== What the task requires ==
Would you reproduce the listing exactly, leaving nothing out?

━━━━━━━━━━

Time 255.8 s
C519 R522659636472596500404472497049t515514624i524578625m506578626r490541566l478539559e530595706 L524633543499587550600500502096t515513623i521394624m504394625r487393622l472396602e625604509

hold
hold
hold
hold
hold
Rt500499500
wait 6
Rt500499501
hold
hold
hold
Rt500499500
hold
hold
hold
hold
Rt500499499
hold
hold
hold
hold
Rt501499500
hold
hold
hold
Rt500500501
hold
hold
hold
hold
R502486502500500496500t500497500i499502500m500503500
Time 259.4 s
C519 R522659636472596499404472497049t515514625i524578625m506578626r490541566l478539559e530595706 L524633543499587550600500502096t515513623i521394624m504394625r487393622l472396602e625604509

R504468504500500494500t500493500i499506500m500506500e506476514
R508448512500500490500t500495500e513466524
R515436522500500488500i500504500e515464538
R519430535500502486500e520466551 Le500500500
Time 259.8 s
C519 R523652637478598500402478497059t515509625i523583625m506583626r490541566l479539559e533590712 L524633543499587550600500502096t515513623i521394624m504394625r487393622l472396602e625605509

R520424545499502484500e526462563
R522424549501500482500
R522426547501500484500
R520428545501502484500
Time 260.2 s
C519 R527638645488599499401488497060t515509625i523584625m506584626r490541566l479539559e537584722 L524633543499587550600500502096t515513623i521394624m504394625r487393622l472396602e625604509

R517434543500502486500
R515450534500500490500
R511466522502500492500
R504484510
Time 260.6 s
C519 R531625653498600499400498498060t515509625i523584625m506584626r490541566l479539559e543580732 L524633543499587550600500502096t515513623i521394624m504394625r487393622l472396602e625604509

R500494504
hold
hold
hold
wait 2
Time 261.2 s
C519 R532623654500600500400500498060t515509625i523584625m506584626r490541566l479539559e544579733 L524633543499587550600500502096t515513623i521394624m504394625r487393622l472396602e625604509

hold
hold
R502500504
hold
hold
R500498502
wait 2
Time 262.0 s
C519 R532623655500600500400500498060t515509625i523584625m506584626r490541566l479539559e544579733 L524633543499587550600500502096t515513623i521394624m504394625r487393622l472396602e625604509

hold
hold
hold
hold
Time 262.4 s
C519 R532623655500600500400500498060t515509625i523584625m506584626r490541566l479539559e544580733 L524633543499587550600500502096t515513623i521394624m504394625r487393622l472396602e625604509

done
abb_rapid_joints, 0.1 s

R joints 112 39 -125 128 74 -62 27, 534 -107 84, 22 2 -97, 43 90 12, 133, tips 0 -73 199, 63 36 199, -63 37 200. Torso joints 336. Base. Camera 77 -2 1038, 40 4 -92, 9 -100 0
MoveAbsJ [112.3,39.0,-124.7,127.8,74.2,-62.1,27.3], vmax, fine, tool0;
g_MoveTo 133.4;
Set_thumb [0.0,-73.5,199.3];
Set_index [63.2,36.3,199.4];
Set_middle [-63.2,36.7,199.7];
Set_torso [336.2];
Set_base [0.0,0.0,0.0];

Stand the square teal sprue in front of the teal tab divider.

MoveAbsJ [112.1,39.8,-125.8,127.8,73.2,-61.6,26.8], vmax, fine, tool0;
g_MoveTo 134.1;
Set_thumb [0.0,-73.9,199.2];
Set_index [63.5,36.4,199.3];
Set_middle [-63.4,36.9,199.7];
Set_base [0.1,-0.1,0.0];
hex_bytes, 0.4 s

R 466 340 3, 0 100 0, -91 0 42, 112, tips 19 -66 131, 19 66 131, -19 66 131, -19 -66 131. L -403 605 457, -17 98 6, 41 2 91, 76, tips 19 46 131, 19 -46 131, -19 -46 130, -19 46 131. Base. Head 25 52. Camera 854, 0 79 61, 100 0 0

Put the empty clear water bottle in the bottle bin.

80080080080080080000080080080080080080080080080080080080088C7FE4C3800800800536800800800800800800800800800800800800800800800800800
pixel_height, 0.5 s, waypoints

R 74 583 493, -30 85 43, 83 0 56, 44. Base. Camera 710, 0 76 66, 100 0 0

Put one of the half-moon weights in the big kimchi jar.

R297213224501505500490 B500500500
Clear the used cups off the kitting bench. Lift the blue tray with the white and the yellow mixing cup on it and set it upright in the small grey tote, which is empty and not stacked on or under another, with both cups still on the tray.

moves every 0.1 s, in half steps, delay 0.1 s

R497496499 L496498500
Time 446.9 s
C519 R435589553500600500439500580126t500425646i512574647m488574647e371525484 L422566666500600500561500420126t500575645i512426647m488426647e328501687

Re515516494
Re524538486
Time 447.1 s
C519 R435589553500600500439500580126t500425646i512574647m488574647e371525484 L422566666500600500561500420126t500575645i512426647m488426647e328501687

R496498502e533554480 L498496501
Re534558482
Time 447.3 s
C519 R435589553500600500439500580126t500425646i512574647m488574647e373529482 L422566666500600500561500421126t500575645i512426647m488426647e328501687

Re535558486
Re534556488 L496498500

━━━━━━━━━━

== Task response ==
Time 255.8 s
C519 R522659636472596500404472497049t515514624i524578625m506578626r490541566l478539559e530595706 L524633543499587550600500502096t515513623i521394624m504394625r487393622l472396602e625604509

hold
hold
hold
hold
hold
Rt500499500
wait 6
Rt500499501
hold
hold
hold
Rt500499500
hold
hold
hold
hold
Rt500499499
hold
hold
hold
hold
Rt501499500
hold
hold
hold
Rt500500501
hold
hold
hold
hold
R502486502500500496500t500497500i499502500m500503500
Time 259.4 s
C519 R522659636472596499404472497049t515514625i524578625m506578626r490541566l478539559e530595706 L524633543499587550600500502096t515513623i521394624m504394625r487393622l472396602e625604509

R504468504500500494500t500493500i499506500m500506500e506476514
R508448512500500490500t500495500e513466524
R515436522500500488500i500504500e515464538
R519430535500502486500e520466551 Le500500500
Time 259.8 s
C519 R523652637478598500402478497059t515509625i523583625m506583626r490541566l479539559e533590712 L524633543499587550600500502096t515513623i521394624m504394625r487393622l472396602e625605509

R520424545499502484500e526462563
R522424549501500482500
R522426547501500484500
R520428545501502484500
Time 260.2 s
C519 R527638645488599499401488497060t515509625i523584625m506584626r490541566l479539559e537584722 L524633543499587550600500502096t515513623i521394624m504394625r487393622l472396602e625604509

R517434543500502486500
R515450534500500490500
R511466522502500492500
R504484510
Time 260.6 s
C519 R531625653498600499400498498060t515509625i523584625m506584626r490541566l479539559e543580732 L524633543499587550600500502096t515513623i521394624m504394625r487393622l472396602e625604509

R500494504
hold
hold
hold
wait 2
Time 261.2 s
C519 R532623654500600500400500498060t515509625i523584625m506584626r490541566l479539559e544579733 L524633543499587550600500502096t515513623i521394624m504394625r487393622l472396602e625604509

hold
hold
R502500504
hold
hold
R500498502
wait 2
Time 262.0 s
C519 R532623655500600500400500498060t515509625i523584625m506584626r490541566l479539559e544579733 L524633543499587550600500502096t515513623i521394624m504394625r487393622l472396602e625604509

hold
hold
hold
hold
Time 262.4 s
C519 R532623655500600500400500498060t515509625i523584625m506584626r490541566l479539559e544580733 L524633543499587550600500502096t515513623i521394624m504394625r487393622l472396602e625604509

done
abb_rapid_joints, 0.1 s

R joints 112 39 -125 128 74 -62 27, 534 -107 84, 22 2 -97, 43 90 12, 133, tips 0 -73 199, 63 36 199, -63 37 200. Torso joints 336. Base. Camera 77 -2 1038, 40 4 -92, 9 -100 0
MoveAbsJ [112.3,39.0,-124.7,127.8,74.2,-62.1,27.3], vmax, fine, tool0;
g_MoveTo 133.4;
Set_thumb [0.0,-73.5,199.3];
Set_index [63.2,36.3,199.4];
Set_middle [-63.2,36.7,199.7];
Set_torso [336.2];
Set_base [0.0,0.0,0.0];

Stand the square teal sprue in front of the teal tab divider.

MoveAbsJ [112.1,39.8,-125.8,127.8,73.2,-61.6,26.8], vmax, fine, tool0;
g_MoveTo 134.1;
Set_thumb [0.0,-73.9,199.2];
Set_index [63.5,36.4,199.3];
Set_middle [-63.4,36.9,199.7];
Set_base [0.1,-0.1,0.0];
hex_bytes, 0.4 s

R 466 340 3, 0 100 0, -91 0 42, 112, tips 19 -66 131, 19 66 131, -19 66 131, -19 -66 131. L -403 605 457, -17 98 6, 41 2 91, 76, tips 19 46 131, 19 -46 131, -19 -46 130, -19 46 131. Base. Head 25 52. Camera 854, 0 79 61, 100 0 0

Put the empty clear water bottle in the bottle bin.

80080080080080080000080080080080080080080080080080080080088C7FE4C3800800800536800800800800800800800800800800800800800800800800800
pixel_height, 0.5 s, waypoints

R 74 583 493, -30 85 43, 83 0 56, 44. Base. Camera 710, 0 76 66, 100 0 0

Put one of the half-moon weights in the big kimchi jar.

R297213224501505500490 B500500500
Clear the used cups off the kitting bench. Lift the blue tray with the white and the yellow mixing cup on it and set it upright in the small grey tote, which is empty and not stacked on or under another, with both cups still on the tray.

moves every 0.1 s, in half steps, delay 0.1 s

R497496499 L496498500
Time 446.9 s
C519 R435589553500600500439500580126t500425646i512574647m488574647e371525484 L422566666500600500561500420126t500575645i512426647m488426647e328501687

Re515516494
Re524538486
Time 447.1 s
C519 R435589553500600500439500580126t500425646i512574647m488574647e371525484 L422566666500600500561500420126t500575645i512426647m488426647e328501687

R496498502e533554480 L498496501
Re534558482
Time 447.3 s
C519 R435589553500600500439500580126t500425646i512574647m488574647e373529482 L422566666500600500561500421126t500575645i512426647m488426647e328501687

Re535558486
Re534556488 L496498500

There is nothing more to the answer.